La domótica, la incorporación de
La domótica, la incorporación de tecnología al hogar, será el gran auxiliar de los adultos mayores y suplirá varias de las funciones de una residencia

— Volviendo a la universidad, el programa para seniors, ¿qué temáticas aborda?

— No se trata de una carrera, sino de cursos separados y uno puede elegir los que quiera. Es muy variado según cada facultad. En la nuestra, como no cobramos y no tenemos financiamiento, lo que hacemos son pruebas piloto de desarrollo de ideas. Por ejemplo, tenemos uno de aprendizaje de la tecnología. Lo hicimos este año, fue una experiencia muy linda con los alumnos del (colegio Carlos) Pellegrini, que venían a ayudar. Otros son desarrollos intelectuales, uno sobre un trabajo mío acerca del debate como forma de aprendizaje y mecanismos de memoria. Tenemos uno sobre el control emocional. Son talleres como para poder después divulgarlos, ya con evidencia científica que los respalde.

—¿Participa mucha gente?

— Mucha, mucha. También tenemos dos grupos de personas mayores dirigidos, uno por una periodista, Roxana Barone, y otro por una psicóloga, que hacen análisis de medios y ustedes salieron como el diario que más notas tiene sobre vejez. Así que esto fue una felicitación para Infobae. Y con mejor perspectiva, igual que Telefé. Salieron los dos.

— Interesante [risas]

— Son personas mayores que miran y también critican las miradas negativas, viejistas. Y se está armando ahora un grupo sobre la movilidad en Buenos Aires. Una jueza dijo: “Buenos Aires te hace caer”. Le pusimos así, un poco en chiste.

— Hasta yendo sentado en el colectivo te podés caer por los sacudones.

— Sí, por eso la idea es investigar los lugares de mayor riesgo para poder informarle al Gobierno de la Ciudad. Queremos generar observatorios de personas mayores que tienen ya un grado de formación intelectual como para poder hacer esas cosas. Por último, tenemos también un grupo que da clases a todos.
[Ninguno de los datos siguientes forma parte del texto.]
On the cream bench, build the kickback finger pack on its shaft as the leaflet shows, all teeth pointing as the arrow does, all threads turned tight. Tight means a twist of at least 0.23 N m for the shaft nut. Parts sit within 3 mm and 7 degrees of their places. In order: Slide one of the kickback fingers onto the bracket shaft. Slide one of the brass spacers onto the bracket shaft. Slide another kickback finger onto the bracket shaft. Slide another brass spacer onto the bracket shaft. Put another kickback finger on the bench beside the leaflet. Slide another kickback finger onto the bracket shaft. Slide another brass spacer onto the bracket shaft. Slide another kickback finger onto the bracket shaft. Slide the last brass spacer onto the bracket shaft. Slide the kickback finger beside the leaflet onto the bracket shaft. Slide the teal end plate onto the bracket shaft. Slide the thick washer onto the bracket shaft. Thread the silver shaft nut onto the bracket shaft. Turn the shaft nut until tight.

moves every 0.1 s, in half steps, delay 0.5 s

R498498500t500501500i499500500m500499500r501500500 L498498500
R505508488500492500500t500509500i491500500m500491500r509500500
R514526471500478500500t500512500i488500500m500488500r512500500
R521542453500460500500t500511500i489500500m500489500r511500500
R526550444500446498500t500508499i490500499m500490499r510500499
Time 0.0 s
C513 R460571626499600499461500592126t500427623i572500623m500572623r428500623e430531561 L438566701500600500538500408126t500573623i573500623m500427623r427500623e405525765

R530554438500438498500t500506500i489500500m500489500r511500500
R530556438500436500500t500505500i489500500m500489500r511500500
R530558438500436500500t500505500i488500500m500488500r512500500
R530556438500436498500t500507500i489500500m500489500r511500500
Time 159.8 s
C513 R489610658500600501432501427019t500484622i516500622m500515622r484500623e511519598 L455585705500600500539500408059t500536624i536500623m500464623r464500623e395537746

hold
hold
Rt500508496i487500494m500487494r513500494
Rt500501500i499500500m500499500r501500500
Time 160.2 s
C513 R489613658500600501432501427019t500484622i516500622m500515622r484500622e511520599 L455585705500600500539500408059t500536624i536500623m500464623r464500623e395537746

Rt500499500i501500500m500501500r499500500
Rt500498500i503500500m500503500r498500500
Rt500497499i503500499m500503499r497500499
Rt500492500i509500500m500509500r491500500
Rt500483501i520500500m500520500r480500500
Se llama Maestros de la Vida, hay filósofos, médicos, gente que ya tiene un nivel alto. Apelamos a ese grupo que muchas veces no es convocado y a captar a un público que no lo está aún.

—Y brevemente, ¿me podés decir más o menos la, la materia qué, así rápido, qué temas abarca?
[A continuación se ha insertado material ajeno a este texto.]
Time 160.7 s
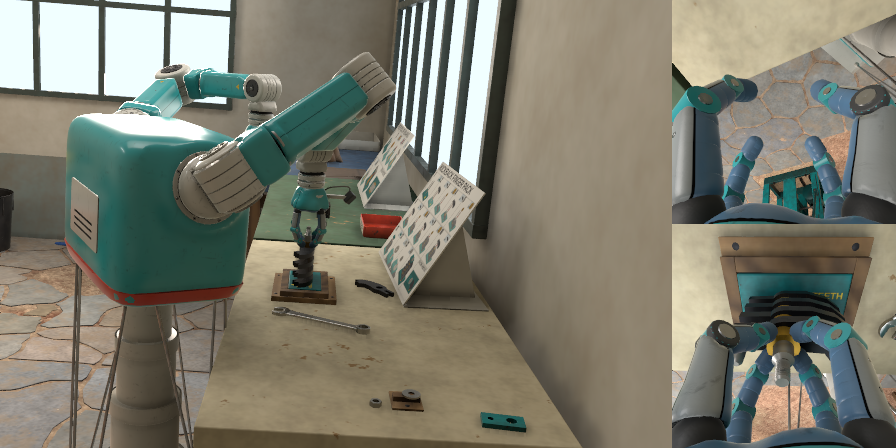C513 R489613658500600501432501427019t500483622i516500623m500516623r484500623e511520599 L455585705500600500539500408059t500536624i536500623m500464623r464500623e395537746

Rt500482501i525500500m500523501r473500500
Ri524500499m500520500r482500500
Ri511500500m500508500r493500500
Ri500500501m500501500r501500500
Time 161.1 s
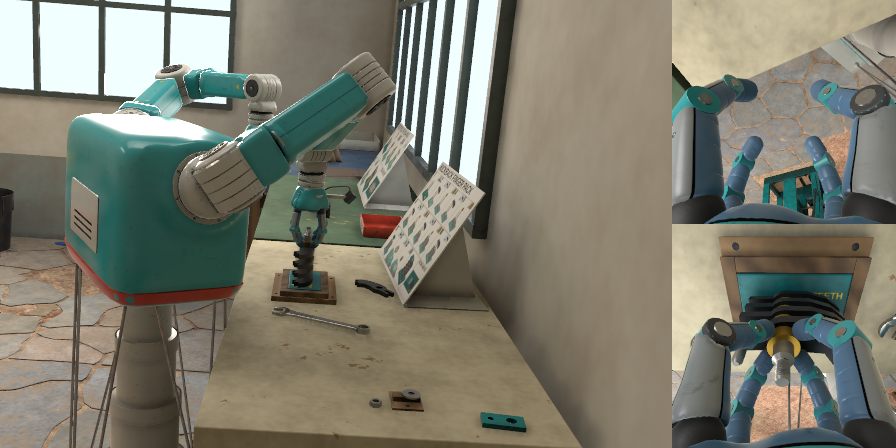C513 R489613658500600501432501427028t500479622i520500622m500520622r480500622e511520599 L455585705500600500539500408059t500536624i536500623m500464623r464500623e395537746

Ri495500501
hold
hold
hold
— Primero, lo que llamamos identidad social. Cómo se modela la identidad a lo largo del tiempo, vemos los prejuicios, las distintas lecturas sobre el sujeto viejo. Después pasamos a lo que es la identidad más psicológica, los vínculos, la soledad, el sexo, las teorías más fuertes sobre los cambios en la vejez. Estamos actualizados. Siempre decimos a los alumnos que si van a Europa o a los Estados Unidos, verán los mismos temas, porque damos más o menos lo que está en el mundo, con evidencia científica. Después vemos la parte cognitiva, los cambios, el deterioro, el duelo, la depresión, la ansiedad. Y obviamente los roles del psicólogo, porque nos interesa que entiendan la amplitud, que no lo reduzcan a la psicoterapia, sino que puedan ir a trabajar en una administración nacional, provincial, la que sea, o en comunidades. Que tengan muchos campos laborales.

— La mayoría de los gerontólogos, ¿son psicólogos?
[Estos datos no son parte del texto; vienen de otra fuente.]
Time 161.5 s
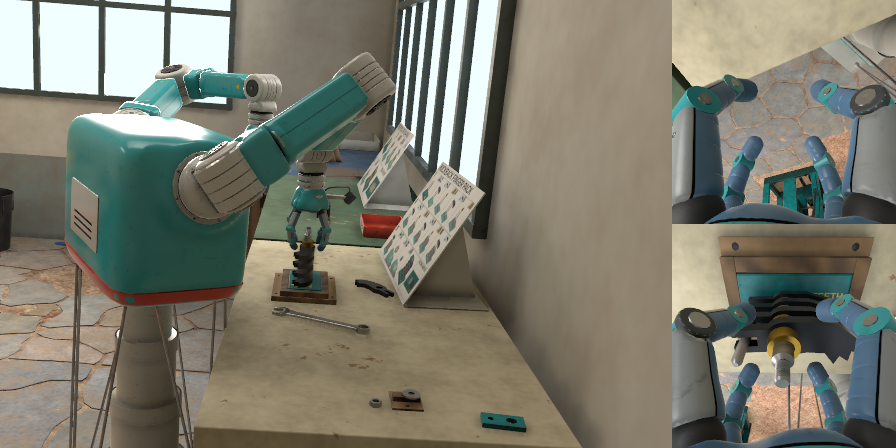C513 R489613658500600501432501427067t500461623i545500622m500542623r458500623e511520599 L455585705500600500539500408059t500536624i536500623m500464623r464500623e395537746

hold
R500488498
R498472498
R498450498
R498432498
— No, hay también trabajadores sociales, hay... En realidad, la gerontología es el campo mayor. Son los estudios de la vejez. La geriatría sería la patología. Los médicos se la reservaron, pero en realidad, los psicólogos, cuando hacemos psicopatología, también estamos haciendo geriatría. Pero bueno, hoy tenemos un campo super rico, tenemos muchos periodistas interesados en esto, abogados, arquitectos. Tenemos un campo riquísimo, amplísimo.